A runaway bag business
“We are now 55% handbags, as a company. Handbags have been an ‘overnight success,’ but it’s taken us 10 years. But now, we sell [more] handbags than we do shoes. For 53 years, the company was a shoe company — and we’re very proud of that. We love shoes. But with handbags, we’ve found a wonderful vibe in price and design that has been a true, mind-boggling success. We’re three years ahead of where we thought we were going to be [at this point]. … In terms of [its ability to expand], our brand — which is all about color and joyful, energetic, maximalist creativity — has an elasticity to it that is boundless.”
Growing the brand’s US presence
“We have a lot of shop-in-shops now in North America, with Nordstrom, Bloomingdale’s and Dillard’s. We’re in 400 [retail] locations across North America. We love stores.
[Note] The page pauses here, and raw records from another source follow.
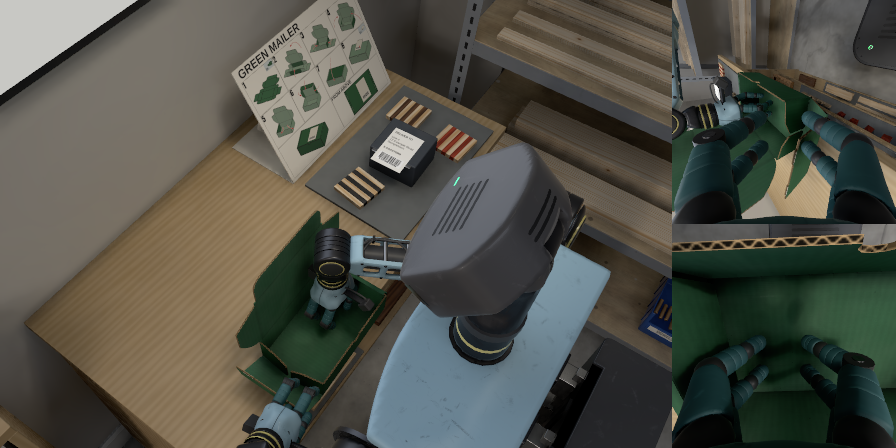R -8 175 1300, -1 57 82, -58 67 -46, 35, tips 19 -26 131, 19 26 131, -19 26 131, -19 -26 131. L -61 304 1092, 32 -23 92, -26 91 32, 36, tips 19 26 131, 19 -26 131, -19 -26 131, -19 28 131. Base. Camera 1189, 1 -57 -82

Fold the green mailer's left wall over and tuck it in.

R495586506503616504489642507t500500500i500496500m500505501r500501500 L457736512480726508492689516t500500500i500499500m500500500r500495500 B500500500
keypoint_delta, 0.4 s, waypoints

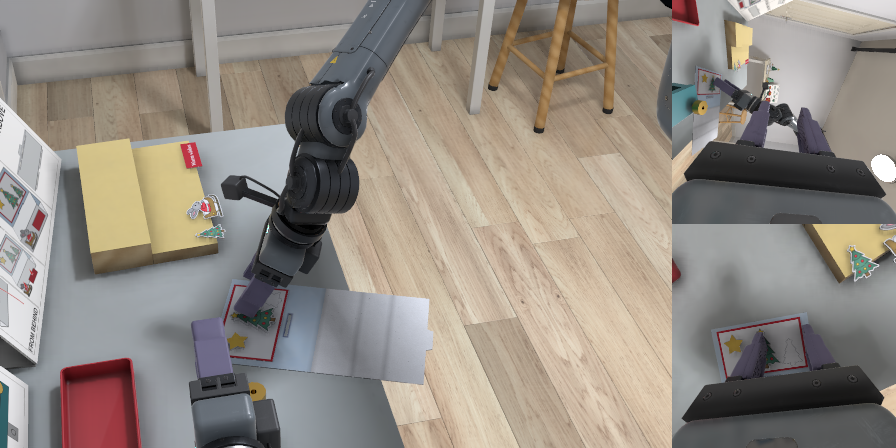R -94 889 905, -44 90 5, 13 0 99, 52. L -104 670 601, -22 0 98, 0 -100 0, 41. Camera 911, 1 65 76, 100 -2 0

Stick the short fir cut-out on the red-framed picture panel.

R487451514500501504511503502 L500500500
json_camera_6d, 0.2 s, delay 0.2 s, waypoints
Don’t think that we ignore digital — 30% of our sales are in digital — but we love stores. We love department stores. There’s nothing better than presenting your brand physically to your consumers’ eyes and delivering wonderful service. … Without our three [retail] partners, we would be nowhere. So we are so thankful for their help and support. And actually, they say to us, ‘It would be really wonderful if you also had some amazing physical locations in North America — just to present your brand in a big way.’ Because our success has been around our product design and our pricing — not really in our brand awareness. As for brand awareness, we look at the little Google graph every week, and it’s going up in the right direction, but it’s nowhere near where it should be.”
The perks of private equity
“We became independent on July 4, 2005. The company was actually … part of the Harrods Group. But we became independent, supported by private equity — Barclays Private Equity. … I’d say one thing about private equity: We adore it. Because being surrounded by smart people is really, really helpful. It’s underrated. Cinven, for example, our current owners, have been immensely supportive through quite difficult times in the pandemic. The U.K. had the terrible, long lockdown where retail stores were closed for almost 270 days. And [Cinven] gave us confidence [by saying], ‘It’s going to be OK. If you need money, don’t worry; we’ll give you money. Don’t waste a good crisis. Do all the things you’ve wanted to do.’ [That included] closing poor distribution; changing the promotional stance, to some degree; reinventing our physical locations and our store design; cutting back areas that were not needed, … So, it’s hard to admit, really, because the pandemic was so difficult. But the company’s in a much better place because of the pandemic. And I wouldn’t want to repeat it, of course. But I’m not so sure, we would have done all the things that we did without Cinven’s support. So we adore private equity. It’s a place where you’re learning every day and you’re surrounded by clever people.”